DOCUMENTS

When the tick gets bigger than the dog

Rhoda Kadalie says there is just no end to the stealing of taxpayer's money

The weekly diet of government corruption dished up by the Sunday newspapers and the Mail & Guardian nauseates. For instance, the story of Transnet's CE, Siyabonga Gama's receipt of R10m, despite having been found guilty of irregularly awarding an R18.9m tender to a security company linked to former Minister Siphiwe Nyanda, should propel South Africans into action.

The Arms Deal is growing like an octopus, while Julius Malema's alleged access to tenders for self-enrichment continues to astound. There just is no end to the stealing of taxpayers' money meanwhile our President is silent about the culture of graft that has come to characterise his presidency.

The municipal elections have come and gone and there is still no sign of President Jacob Zuma taking any action against Sicelo Shiceka, Minister of Cooperative Governance and Traditional Affairs.

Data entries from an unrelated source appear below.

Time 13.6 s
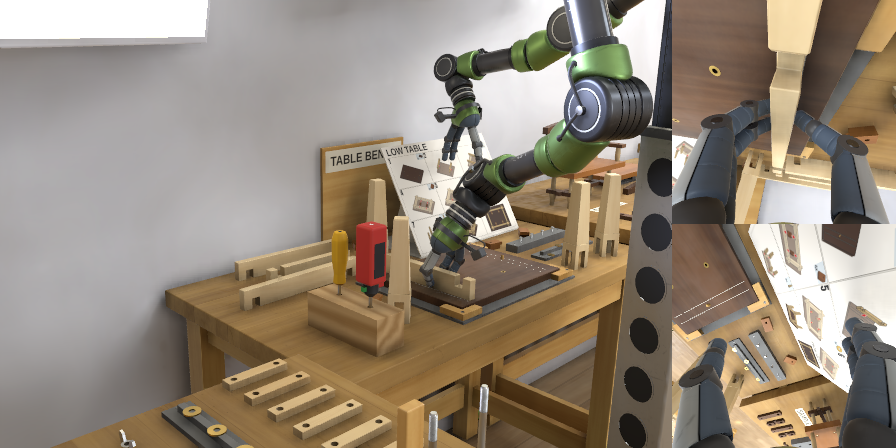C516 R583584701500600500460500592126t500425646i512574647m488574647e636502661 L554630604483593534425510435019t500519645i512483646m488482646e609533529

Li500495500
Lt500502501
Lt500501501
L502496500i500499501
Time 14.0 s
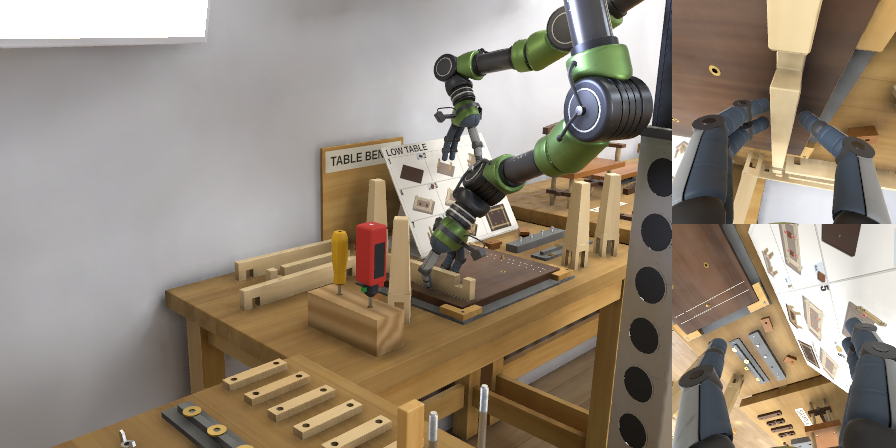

Shiceka is said to have used his influence to ensure that a R32m tarred road was routed past a house he was building for his mother in the Eastern Cape while thousands of residents in the area do not even have dirt roads to reach their homes.

He is also alleged to have stayed at a string of luxury hotels at taxpayers' expense, like his colleague, Minister of Police, Nathi Mthethwa. Shiceka, whose claims to have a Master's degree have proven to be untrue, might justifiably say that both accusations should long ago have been levelled against other politicians who like him are guilty of the same misdemeanours but who get off scot free. For instance, according to a court case in the Pietermaritzburg's High Court in January 2010, the current Minister of Transport, Sbu Ndebele, had a road to his country residence in Natal tarred at a cost of R5.5m (an amount recorded in the 2004/5 budget for the province).

If newspaper reports and court documents are to be believed, the five kilometres of tarred road stopped shortly after Ndebele's property, reverting again to dirt road. The local newspaper, the Natal Witness, reported that local residents and farmers had questioned why the nearby and far busier Tugela Ferry-Keate's Drift road had not been tarred or maintained given the dangerous potholes on the road.

Corruption has become so endemic that Shiceka's profligate lifestyle seems more akin to that of a Trappist monk if his record is compared to the former ANC speaker in the Western Cape Provincial Legislature, Shaun Byneveldt, who like his colleague Ebrahim Rasool, was rewarded with an ambassadorship for his sins.

In September 2008 the Cape Argus reported that Byneveldt had travelled to 51 countries since taking up the speaker's position four years earlier and that he had taken family members on some of those trips. According to a source at the Cape Argus, "...Byneveldt was ‘forever travelling' and seemed to spend more time out of the country than at work." The newspaper asked him what benefit had accrued to the taxpayer from his many gravy-plane excursions. Byneveldt's reply, after a week, was arrogant and devoid of respect for the citizens who funded his lavish lifestyle:

"The Western Cape provincial parliament and the office of the speaker in particular hereby reserve the right to respond fully to all and/or any matter raised in your aforesaid email when adequate opportunity avails itself, save to place on record, at this juncture, that the information you rely on, in a variety of material respects, is correct."

This contemptuous abrogation of the ANC's solemn commitment in 1994 to break with our apartheid past and to govern in a transparent and accountable way is a cynical response to our constitutional right to know how our taxes are spent. Shiceka could justifiably ask: "Why pick on me when the ANC has given carte blanche to its legions of deployed parasites in the looting of the public purse?" He would have a point.

From the Land Bank, to South African Airways, to the South African Broadcasting Corporation, and even Robben Island, billions of rand have gone down the drain. And with every stash of money misappropriated, some poor community is deprived of a school, a clinic, or a park.

No quote seems more apt than the comment made by Zimbabwean Economist, John Robertson: "We imagine corruption to be like a tick on a dog. There are some places in Africa where the tick is bigger than the dog."

When that happens, the dog in all probability will die!

This article first appeared in Die Burger.